We'll see 3 different scenarios on the host, with an example on 2 hosts, lab1 and lab2:
- physically "hard" shutdown the server
- physically remove the storage connection
- physically remove the network connection
lab1 is not the Pool Master, but the results would be the same (just longer to test because of time to the other host becoming the master itself).
Let's stay in our example of 2 hosts in a single pool. We configured the VM Minion 1 for HA, and this VM is running on the host lab1.
After each test, Minion 1 go back to lab1 to start in the exact same conditions.
Pull the power plug
Now, we will decide to pull the plug for my host lab1: this is exactly where my VM currently runs. After some time (when XAPI detect and report the lost of the host, in general 2 minutes), we can see that lab1 is reported as Halted.

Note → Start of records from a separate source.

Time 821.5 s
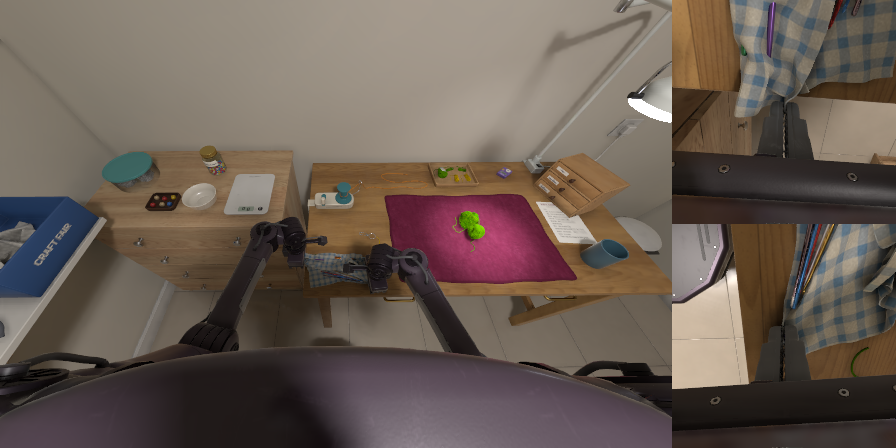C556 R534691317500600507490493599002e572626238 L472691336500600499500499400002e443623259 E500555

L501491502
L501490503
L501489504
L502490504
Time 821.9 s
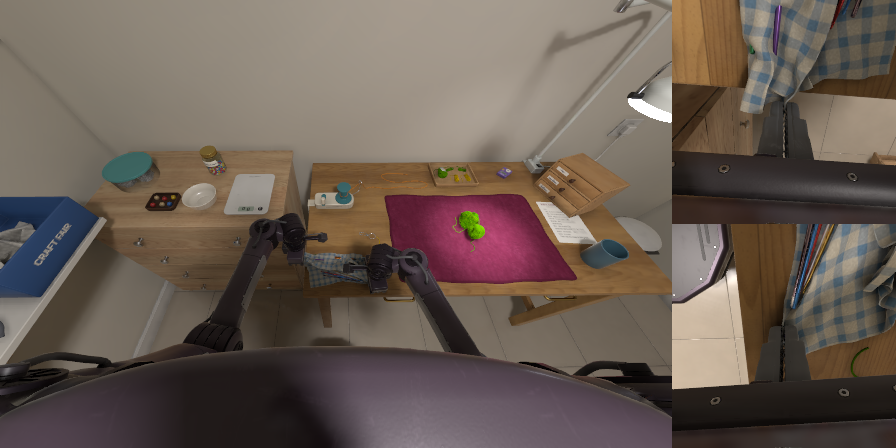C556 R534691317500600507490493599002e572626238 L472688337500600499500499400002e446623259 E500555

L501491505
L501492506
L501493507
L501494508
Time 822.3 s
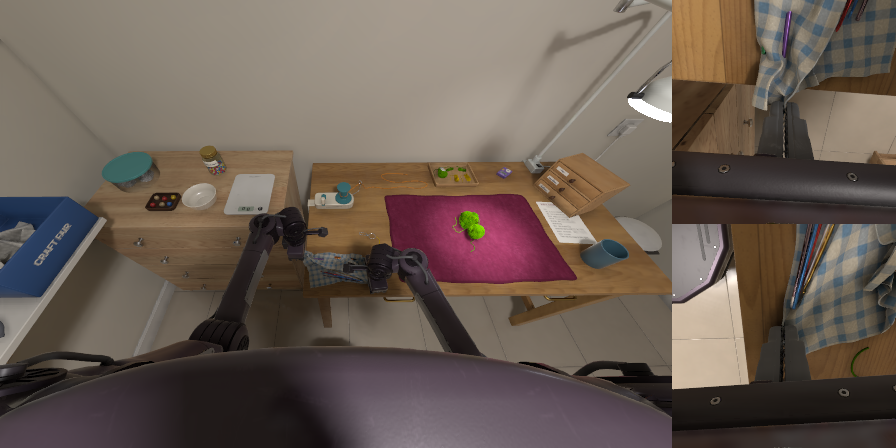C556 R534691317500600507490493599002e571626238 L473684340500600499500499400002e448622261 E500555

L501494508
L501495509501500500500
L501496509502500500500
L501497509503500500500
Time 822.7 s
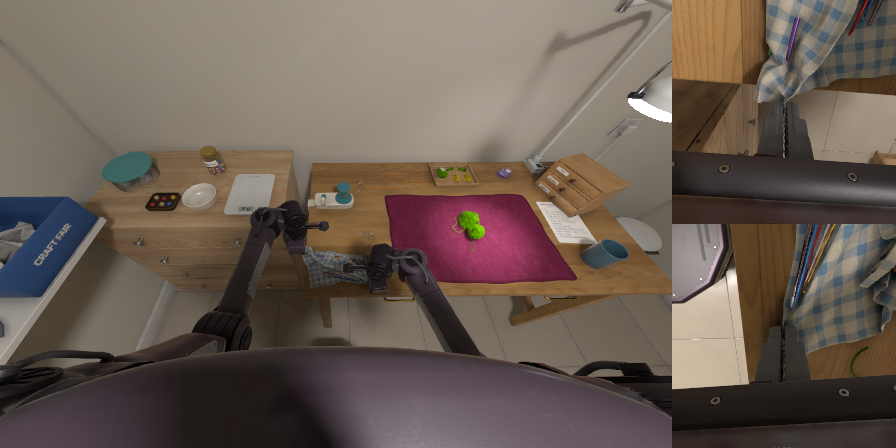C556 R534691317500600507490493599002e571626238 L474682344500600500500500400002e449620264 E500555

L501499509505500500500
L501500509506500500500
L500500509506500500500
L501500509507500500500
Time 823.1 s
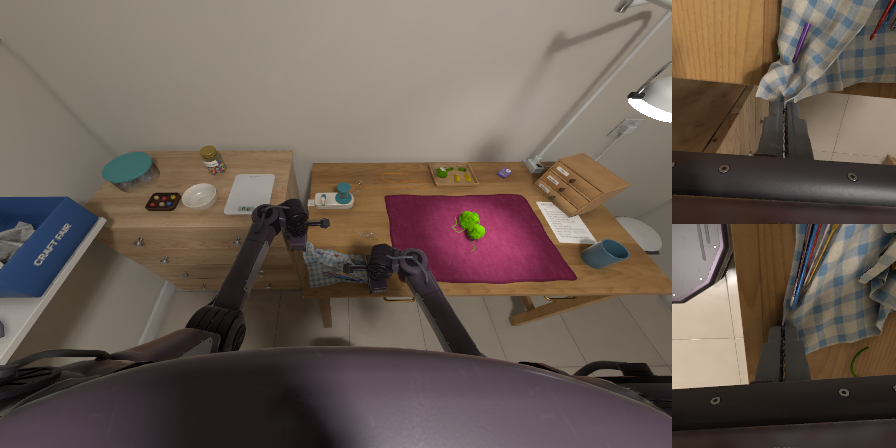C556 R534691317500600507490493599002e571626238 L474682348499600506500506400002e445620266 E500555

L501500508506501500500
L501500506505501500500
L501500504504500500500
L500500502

In the same time, the VM Minion 1 is booted on the other host running, lab 2:
If you decide to re-plug the host lab1, the host will be back online, without any VM on it, which is normal.
Pull the storage cable
Another scenario: this time, we will unplug the iSCSI/NFS link on lab1, despite Minion 1 is running on it.
So? Minion 1 lost access to its disks and after some time, lab1 saw it can't access the heartbeat disk. Fencing protection is activated! The machine is rebooted, and after that, any
xe CLI command on this host will give you that message:
The host could not join the liveset because the HA daemon could not access the heartbeat disk.
Immediatly after fencing, Minion 1 will be booted on the other host.
lab1 is not physically halted, you can access it through SSH. But from the XAPI point of view, it's dead. Now, let's try to re-plug the ethernet cable... and just wait! Everything will be back to normal!
Pull the network cable
Finally, the worst case: leaving the storage operational but "cut" the (management) network interface. Same procedure: unplug physically the cable, and wait... Because lab1 can't contact any other host of the pool (in this case, lab2), it decides to start the fencing procedure. The result is exaclty the same as the previous test. It's gone for the pool master, displayed as "Halted" until we re-plug the cable.